Background: Stenotrophomonas maltophilia is increasingly common in patients with acute myeloid leukemia (AML). Little is known about factors that drive S. maltophilia infection. We evaluated the microbiome and cumulative antibiotic use as predictors of S. maltophilia infection in AML patients receiving remission induction chemotherapy (RIC). Methods: Subanalysis of a prospective, observational cohort of patients with AML receiving RIC between September 2013 and August 2015 was performed. Fecal and oral microbiome samples collected from initiation of RIC until neutrophil recovery were assessed for the relative abundance of Stenotrophomonas via 16S rRNA gene quantitation.
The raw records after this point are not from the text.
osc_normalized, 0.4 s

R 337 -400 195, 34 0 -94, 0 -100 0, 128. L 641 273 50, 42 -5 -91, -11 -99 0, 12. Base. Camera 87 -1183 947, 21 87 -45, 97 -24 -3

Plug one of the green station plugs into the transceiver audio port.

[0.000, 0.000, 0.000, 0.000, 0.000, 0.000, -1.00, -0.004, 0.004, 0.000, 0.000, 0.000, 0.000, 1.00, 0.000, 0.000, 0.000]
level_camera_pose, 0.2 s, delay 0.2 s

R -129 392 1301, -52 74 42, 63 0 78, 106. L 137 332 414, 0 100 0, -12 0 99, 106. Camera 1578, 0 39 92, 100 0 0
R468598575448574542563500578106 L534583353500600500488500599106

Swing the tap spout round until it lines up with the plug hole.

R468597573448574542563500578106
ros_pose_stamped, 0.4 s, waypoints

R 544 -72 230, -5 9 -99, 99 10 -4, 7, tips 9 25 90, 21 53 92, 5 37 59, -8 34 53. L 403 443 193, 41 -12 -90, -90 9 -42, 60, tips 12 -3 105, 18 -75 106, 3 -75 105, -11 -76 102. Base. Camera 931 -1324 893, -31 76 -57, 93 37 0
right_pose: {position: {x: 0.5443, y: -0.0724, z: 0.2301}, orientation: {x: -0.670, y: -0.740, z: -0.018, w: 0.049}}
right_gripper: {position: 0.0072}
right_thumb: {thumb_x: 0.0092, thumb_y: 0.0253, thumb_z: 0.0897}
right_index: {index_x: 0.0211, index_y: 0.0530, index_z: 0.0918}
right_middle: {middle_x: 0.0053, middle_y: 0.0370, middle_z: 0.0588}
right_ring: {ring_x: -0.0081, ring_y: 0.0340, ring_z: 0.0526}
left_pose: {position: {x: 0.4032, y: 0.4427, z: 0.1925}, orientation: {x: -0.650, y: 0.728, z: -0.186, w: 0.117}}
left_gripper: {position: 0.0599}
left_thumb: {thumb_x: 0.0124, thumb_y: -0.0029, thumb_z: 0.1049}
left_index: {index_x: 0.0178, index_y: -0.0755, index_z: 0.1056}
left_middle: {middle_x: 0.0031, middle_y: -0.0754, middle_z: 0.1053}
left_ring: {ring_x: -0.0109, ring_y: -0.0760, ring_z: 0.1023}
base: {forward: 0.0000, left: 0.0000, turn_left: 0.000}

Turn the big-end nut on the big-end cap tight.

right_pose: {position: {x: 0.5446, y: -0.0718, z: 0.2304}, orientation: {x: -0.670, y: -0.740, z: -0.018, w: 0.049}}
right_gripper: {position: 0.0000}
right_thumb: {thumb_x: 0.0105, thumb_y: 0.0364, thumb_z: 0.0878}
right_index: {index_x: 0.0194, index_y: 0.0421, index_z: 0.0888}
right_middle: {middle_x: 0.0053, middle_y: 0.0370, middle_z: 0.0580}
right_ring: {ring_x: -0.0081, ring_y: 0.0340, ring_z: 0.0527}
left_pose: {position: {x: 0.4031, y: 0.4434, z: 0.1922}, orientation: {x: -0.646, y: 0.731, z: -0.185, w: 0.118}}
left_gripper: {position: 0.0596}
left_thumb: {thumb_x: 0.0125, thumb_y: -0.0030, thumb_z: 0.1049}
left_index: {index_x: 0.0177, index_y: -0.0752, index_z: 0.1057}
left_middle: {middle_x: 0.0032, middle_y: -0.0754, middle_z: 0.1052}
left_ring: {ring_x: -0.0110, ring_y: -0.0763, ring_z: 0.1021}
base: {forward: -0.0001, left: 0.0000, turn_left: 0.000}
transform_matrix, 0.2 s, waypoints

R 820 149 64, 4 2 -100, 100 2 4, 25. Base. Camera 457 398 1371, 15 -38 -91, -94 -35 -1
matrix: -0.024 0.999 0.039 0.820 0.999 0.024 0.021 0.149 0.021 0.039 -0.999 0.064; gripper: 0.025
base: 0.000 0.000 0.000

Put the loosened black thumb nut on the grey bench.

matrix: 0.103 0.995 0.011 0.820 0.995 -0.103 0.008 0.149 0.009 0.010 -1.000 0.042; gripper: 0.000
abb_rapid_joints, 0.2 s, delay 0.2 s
The primary outcome, microbiologically proven S. maltophilia infection, was analyzed using a time-varying Cox proportional hazards model. Results: Of 90 included patients, 8 (9%) developed S. maltophilia infection (pneumonia, n = 6; skin-soft tissue, n = 2); 4/8 (50%) patients were bacteremic; and 7/8 (88%) patients with S. maltophilia infection had detectable levels of Stenotrophomonas vs 22/82 (27%) without infection (P <. 01). An oral Stenotrophomonas relative abundance of 36% predicted infection (sensitivity, 96%; specificity, 93%). No association of S. maltophilia infection with fecal relative abundance was found. Cumulative meropenem exposure was associated with increased infection risk (hazard ratio, 1.17; 95% confidence interval, 1.01-1.35; P =. 03). Conclusions: Here, we identify the oral microbiome as a potential source for S. maltophilia infection and highlight cumulative carbapenem use as a risk factor for S. maltophilia in leukemia patients. These data suggest that real-time monitoring of the oral cavity might identify patients at risk for S. maltophilia infection.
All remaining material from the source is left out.